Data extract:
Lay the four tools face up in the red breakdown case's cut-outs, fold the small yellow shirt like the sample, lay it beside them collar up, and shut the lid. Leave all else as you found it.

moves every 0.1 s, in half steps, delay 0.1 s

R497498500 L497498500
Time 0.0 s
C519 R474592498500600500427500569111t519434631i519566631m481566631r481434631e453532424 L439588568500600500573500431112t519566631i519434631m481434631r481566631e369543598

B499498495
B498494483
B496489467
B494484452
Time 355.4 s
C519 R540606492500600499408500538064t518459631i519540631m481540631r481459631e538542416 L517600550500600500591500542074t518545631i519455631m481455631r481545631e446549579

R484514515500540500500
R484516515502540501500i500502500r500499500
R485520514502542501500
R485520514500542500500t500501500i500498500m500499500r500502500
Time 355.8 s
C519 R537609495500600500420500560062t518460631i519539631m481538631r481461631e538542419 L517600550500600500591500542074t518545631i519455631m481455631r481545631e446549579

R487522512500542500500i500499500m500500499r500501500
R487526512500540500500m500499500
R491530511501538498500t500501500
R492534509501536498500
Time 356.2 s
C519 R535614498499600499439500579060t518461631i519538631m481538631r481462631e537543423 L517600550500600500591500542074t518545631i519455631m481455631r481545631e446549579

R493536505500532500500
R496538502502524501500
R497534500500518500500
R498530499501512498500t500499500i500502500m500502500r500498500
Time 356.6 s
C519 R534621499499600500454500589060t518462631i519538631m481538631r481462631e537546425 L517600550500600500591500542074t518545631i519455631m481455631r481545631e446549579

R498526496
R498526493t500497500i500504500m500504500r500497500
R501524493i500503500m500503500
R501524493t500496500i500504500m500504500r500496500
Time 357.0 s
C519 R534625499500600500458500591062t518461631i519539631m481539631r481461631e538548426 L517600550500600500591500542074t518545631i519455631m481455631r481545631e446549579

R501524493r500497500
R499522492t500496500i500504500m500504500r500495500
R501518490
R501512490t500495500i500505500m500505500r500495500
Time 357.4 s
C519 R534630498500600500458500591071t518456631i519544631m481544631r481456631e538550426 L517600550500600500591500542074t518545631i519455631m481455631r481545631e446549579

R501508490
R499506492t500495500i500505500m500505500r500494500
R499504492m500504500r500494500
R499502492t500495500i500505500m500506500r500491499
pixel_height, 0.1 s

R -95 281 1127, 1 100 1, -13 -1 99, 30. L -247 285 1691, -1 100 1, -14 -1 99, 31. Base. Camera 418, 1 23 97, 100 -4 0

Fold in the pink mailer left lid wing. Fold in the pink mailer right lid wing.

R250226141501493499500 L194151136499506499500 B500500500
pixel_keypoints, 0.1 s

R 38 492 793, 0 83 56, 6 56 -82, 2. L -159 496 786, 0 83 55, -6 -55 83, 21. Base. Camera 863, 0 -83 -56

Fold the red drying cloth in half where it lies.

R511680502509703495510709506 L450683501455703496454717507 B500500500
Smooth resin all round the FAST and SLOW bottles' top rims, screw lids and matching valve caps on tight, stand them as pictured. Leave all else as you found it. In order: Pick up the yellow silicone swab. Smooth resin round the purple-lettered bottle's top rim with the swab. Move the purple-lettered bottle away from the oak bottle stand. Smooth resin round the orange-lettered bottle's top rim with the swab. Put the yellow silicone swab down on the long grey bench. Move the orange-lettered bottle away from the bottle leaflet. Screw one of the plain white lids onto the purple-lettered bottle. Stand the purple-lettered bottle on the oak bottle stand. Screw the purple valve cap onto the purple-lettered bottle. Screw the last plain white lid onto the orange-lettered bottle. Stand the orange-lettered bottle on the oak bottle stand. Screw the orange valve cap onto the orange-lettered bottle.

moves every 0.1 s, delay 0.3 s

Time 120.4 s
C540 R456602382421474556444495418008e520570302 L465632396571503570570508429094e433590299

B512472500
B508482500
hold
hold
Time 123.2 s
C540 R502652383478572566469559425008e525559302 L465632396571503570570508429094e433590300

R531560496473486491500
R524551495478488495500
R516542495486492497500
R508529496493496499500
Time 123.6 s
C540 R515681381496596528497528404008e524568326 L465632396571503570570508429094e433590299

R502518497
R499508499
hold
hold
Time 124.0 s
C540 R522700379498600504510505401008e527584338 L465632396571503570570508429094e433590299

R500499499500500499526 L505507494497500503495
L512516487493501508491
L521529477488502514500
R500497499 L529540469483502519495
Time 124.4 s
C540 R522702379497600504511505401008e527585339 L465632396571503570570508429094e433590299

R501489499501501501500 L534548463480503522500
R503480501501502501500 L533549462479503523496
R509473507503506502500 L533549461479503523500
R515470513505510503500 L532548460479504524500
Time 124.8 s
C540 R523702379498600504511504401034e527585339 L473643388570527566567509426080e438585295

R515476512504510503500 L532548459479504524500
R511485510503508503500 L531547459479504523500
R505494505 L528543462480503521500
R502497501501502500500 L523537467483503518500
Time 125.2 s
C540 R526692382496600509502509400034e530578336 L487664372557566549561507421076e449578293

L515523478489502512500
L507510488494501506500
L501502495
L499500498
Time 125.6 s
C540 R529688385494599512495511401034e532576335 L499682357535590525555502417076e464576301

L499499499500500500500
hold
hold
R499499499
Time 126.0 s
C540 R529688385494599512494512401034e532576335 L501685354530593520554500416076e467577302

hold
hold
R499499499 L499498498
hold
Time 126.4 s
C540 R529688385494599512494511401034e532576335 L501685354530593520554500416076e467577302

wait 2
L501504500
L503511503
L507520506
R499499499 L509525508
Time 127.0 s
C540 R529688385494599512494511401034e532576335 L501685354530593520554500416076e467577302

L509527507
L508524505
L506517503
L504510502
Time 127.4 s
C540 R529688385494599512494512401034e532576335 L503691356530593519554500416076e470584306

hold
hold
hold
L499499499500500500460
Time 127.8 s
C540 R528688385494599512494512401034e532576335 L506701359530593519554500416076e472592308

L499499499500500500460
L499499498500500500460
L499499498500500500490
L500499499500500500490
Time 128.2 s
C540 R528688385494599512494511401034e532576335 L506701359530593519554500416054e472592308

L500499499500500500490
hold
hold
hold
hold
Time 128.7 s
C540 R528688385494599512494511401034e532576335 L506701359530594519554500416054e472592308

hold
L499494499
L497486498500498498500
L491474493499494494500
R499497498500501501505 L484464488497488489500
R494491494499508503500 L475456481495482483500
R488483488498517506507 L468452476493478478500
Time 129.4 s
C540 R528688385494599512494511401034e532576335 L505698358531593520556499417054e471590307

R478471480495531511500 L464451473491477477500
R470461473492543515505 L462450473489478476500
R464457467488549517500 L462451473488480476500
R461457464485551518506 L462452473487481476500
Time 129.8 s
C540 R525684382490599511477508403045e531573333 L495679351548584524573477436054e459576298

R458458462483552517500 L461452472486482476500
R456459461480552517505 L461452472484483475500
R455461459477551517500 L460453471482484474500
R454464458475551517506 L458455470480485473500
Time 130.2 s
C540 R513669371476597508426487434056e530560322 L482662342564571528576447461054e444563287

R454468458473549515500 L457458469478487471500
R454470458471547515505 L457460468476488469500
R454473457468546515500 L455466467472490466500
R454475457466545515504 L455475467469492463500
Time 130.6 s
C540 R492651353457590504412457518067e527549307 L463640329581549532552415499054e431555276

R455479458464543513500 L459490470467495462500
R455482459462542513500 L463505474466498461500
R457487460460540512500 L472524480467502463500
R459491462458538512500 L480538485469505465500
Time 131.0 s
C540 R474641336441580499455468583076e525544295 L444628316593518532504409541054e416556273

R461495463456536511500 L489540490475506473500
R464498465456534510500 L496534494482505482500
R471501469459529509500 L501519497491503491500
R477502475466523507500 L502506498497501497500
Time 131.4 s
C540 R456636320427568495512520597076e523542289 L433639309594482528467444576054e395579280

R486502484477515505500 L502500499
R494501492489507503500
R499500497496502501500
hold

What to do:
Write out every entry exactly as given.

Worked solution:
Lay the four tools face up in the red breakdown case's cut-outs, fold the small yellow shirt like the sample, lay it beside them collar up, and shut the lid. Leave all else as you found it.

moves every 0.1 s, in half steps, delay 0.1 s

R497498500 L497498500
Time 0.0 s
C519 R474592498500600500427500569111t519434631i519566631m481566631r481434631e453532424 L439588568500600500573500431112t519566631i519434631m481434631r481566631e369543598

B499498495
B498494483
B496489467
B494484452
Time 355.4 s
C519 R540606492500600499408500538064t518459631i519540631m481540631r481459631e538542416 L517600550500600500591500542074t518545631i519455631m481455631r481545631e446549579

R484514515500540500500
R484516515502540501500i500502500r500499500
R485520514502542501500
R485520514500542500500t500501500i500498500m500499500r500502500
Time 355.8 s
C519 R537609495500600500420500560062t518460631i519539631m481538631r481461631e538542419 L517600550500600500591500542074t518545631i519455631m481455631r481545631e446549579

R487522512500542500500i500499500m500500499r500501500
R487526512500540500500m500499500
R491530511501538498500t500501500
R492534509501536498500
Time 356.2 s
C519 R535614498499600499439500579060t518461631i519538631m481538631r481462631e537543423 L517600550500600500591500542074t518545631i519455631m481455631r481545631e446549579

R493536505500532500500
R496538502502524501500
R497534500500518500500
R498530499501512498500t500499500i500502500m500502500r500498500
Time 356.6 s
C519 R534621499499600500454500589060t518462631i519538631m481538631r481462631e537546425 L517600550500600500591500542074t518545631i519455631m481455631r481545631e446549579

R498526496
R498526493t500497500i500504500m500504500r500497500
R501524493i500503500m500503500
R501524493t500496500i500504500m500504500r500496500
Time 357.0 s
C519 R534625499500600500458500591062t518461631i519539631m481539631r481461631e538548426 L517600550500600500591500542074t518545631i519455631m481455631r481545631e446549579

R501524493r500497500
R499522492t500496500i500504500m500504500r500495500
R501518490
R501512490t500495500i500505500m500505500r500495500
Time 357.4 s
C519 R534630498500600500458500591071t518456631i519544631m481544631r481456631e538550426 L517600550500600500591500542074t518545631i519455631m481455631r481545631e446549579

R501508490
R499506492t500495500i500505500m500505500r500494500
R499504492m500504500r500494500
R499502492t500495500i500505500m500506500r500491499
pixel_height, 0.1 s

R -95 281 1127, 1 100 1, -13 -1 99, 30. L -247 285 1691, -1 100 1, -14 -1 99, 31. Base. Camera 418, 1 23 97, 100 -4 0

Fold in the pink mailer left lid wing. Fold in the pink mailer right lid wing.

R250226141501493499500 L194151136499506499500 B500500500
pixel_keypoints, 0.1 s

R 38 492 793, 0 83 56, 6 56 -82, 2. L -159 496 786, 0 83 55, -6 -55 83, 21. Base. Camera 863, 0 -83 -56

Fold the red drying cloth in half where it lies.

R511680502509703495510709506 L450683501455703496454717507 B500500500
Smooth resin all round the FAST and SLOW bottles' top rims, screw lids and matching valve caps on tight, stand them as pictured. Leave all else as you found it. In order: Pick up the yellow silicone swab. Smooth resin round the purple-lettered bottle's top rim with the swab. Move the purple-lettered bottle away from the oak bottle stand. Smooth resin round the orange-lettered bottle's top rim with the swab. Put the yellow silicone swab down on the long grey bench. Move the orange-lettered bottle away from the bottle leaflet. Screw one of the plain white lids onto the purple-lettered bottle. Stand the purple-lettered bottle on the oak bottle stand. Screw the purple valve cap onto the purple-lettered bottle. Screw the last plain white lid onto the orange-lettered bottle. Stand the orange-lettered bottle on the oak bottle stand. Screw the orange valve cap onto the orange-lettered bottle.

moves every 0.1 s, delay 0.3 s

Time 120.4 s
C540 R456602382421474556444495418008e520570302 L465632396571503570570508429094e433590299

B512472500
B508482500
hold
hold
Time 123.2 s
C540 R502652383478572566469559425008e525559302 L465632396571503570570508429094e433590300

R531560496473486491500
R524551495478488495500
R516542495486492497500
R508529496493496499500
Time 123.6 s
C540 R515681381496596528497528404008e524568326 L465632396571503570570508429094e433590299

R502518497
R499508499
hold
hold
Time 124.0 s
C540 R522700379498600504510505401008e527584338 L465632396571503570570508429094e433590299

R500499499500500499526 L505507494497500503495
L512516487493501508491
L521529477488502514500
R500497499 L529540469483502519495
Time 124.4 s
C540 R522702379497600504511505401008e527585339 L465632396571503570570508429094e433590299

R501489499501501501500 L534548463480503522500
R503480501501502501500 L533549462479503523496
R509473507503506502500 L533549461479503523500
R515470513505510503500 L532548460479504524500
Time 124.8 s
C540 R523702379498600504511504401034e527585339 L473643388570527566567509426080e438585295

R515476512504510503500 L532548459479504524500
R511485510503508503500 L531547459479504523500
R505494505 L528543462480503521500
R502497501501502500500 L523537467483503518500
Time 125.2 s
C540 R526692382496600509502509400034e530578336 L487664372557566549561507421076e449578293

L515523478489502512500
L507510488494501506500
L501502495
L499500498
Time 125.6 s
C540 R529688385494599512495511401034e532576335 L499682357535590525555502417076e464576301

L499499499500500500500
hold
hold
R499499499
Time 126.0 s
C540 R529688385494599512494512401034e532576335 L501685354530593520554500416076e467577302

hold
hold
R499499499 L499498498
hold
Time 126.4 s
C540 R529688385494599512494511401034e532576335 L501685354530593520554500416076e467577302

wait 2
L501504500
L503511503
L507520506
R499499499 L509525508
Time 127.0 s
C540 R529688385494599512494511401034e532576335 L501685354530593520554500416076e467577302

L509527507
L508524505
L506517503
L504510502
Time 127.4 s
C540 R529688385494599512494512401034e532576335 L503691356530593519554500416076e470584306

hold
hold
hold
L499499499500500500460
Time 127.8 s
C540 R528688385494599512494512401034e532576335 L506701359530593519554500416076e472592308

L499499499500500500460
L499499498500500500460
L499499498500500500490
L500499499500500500490
Time 128.2 s
C540 R528688385494599512494511401034e532576335 L506701359530593519554500416054e472592308

L500499499500500500490
hold
hold
hold
hold
Time 128.7 s
C540 R528688385494599512494511401034e532576335 L506701359530594519554500416054e472592308

hold
L499494499
L497486498500498498500
L491474493499494494500
R499497498500501501505 L484464488497488489500
R494491494499508503500 L475456481495482483500
R488483488498517506507 L468452476493478478500
Time 129.4 s
C540 R528688385494599512494511401034e532576335 L505698358531593520556499417054e471590307

R478471480495531511500 L464451473491477477500
R470461473492543515505 L462450473489478476500
R464457467488549517500 L462451473488480476500
R461457464485551518506 L462452473487481476500
Time 129.8 s
C540 R525684382490599511477508403045e531573333 L495679351548584524573477436054e459576298

R458458462483552517500 L461452472486482476500
R456459461480552517505 L461452472484483475500
R455461459477551517500 L460453471482484474500
R454464458475551517506 L458455470480485473500
Time 130.2 s
C540 R513669371476597508426487434056e530560322 L482662342564571528576447461054e444563287

R454468458473549515500 L457458469478487471500
R454470458471547515505 L457460468476488469500
R454473457468546515500 L455466467472490466500
R454475457466545515504 L455475467469492463500
Time 130.6 s
C540 R492651353457590504412457518067e527549307 L463640329581549532552415499054e431555276

R455479458464543513500 L459490470467495462500
R455482459462542513500 L463505474466498461500
R457487460460540512500 L472524480467502463500
R459491462458538512500 L480538485469505465500
Time 131.0 s
C540 R474641336441580499455468583076e525544295 L444628316593518532504409541054e416556273

R461495463456536511500 L489540490475506473500
R464498465456534510500 L496534494482505482500
R471501469459529509500 L501519497491503491500
R477502475466523507500 L502506498497501497500
Time 131.4 s
C540 R456636320427568495512520597076e523542289 L433639309594482528467444576054e395579280

R486502484477515505500 L502500499
R494501492489507503500
R499500497496502501500
hold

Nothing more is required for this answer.